Multiple sclerosis is known to cause pain among patients, but studies are lacking on how much pain patients feel or how pain affects their daily lives.
In a new study in the most recent issue of Archives of Neurology, Danish researchers report results from a postal survey aimed at gauging pain among those with MS and comparing it to pain suffered by people in the general population. Investigators mailed detailed questionnaires to 711 MS patients living in one Danish county and 769 members of the general public who were matched by age and sex to the MS patients.
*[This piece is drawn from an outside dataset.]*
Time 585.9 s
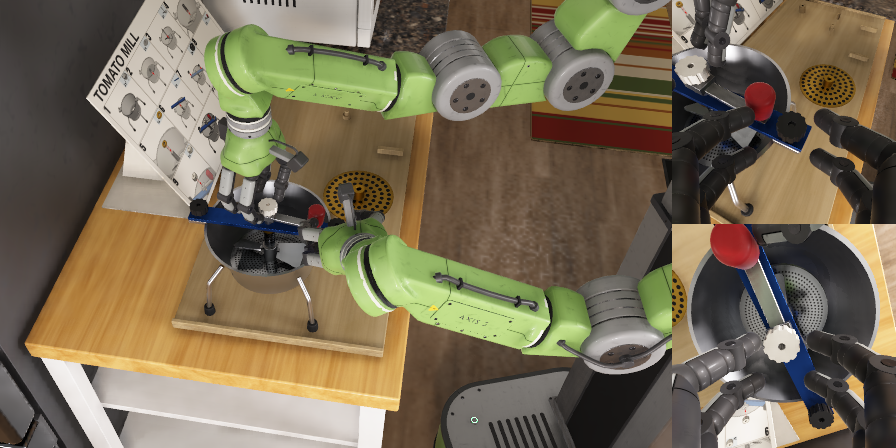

Among those responding to the survey, about 80 percent of the MS patients reported experiencing monthly pain, compared to about 75 percent of the control subjects. However, MS patients were more likely to report more severe pain, greater daily use of analgesics, and pain that interfered with daily life most or all of the time. MS patients were also more likely to report pain in more
than one location and more frequent pain in areas such as the eyes, face, joints and muscles than those without MS.
The authors believe these findings are important because, while doctors recognize MS patients experience pain, pain has not been considered an important element of MS. They write, "To our knowledge, this is the first population-based study of pain in MS patients including a comparable
reference group. We suggest that a careful analysis and classification of pain in MS patients, along with a mechanism-based treatment strategy, may improve the quality of life for MS patients."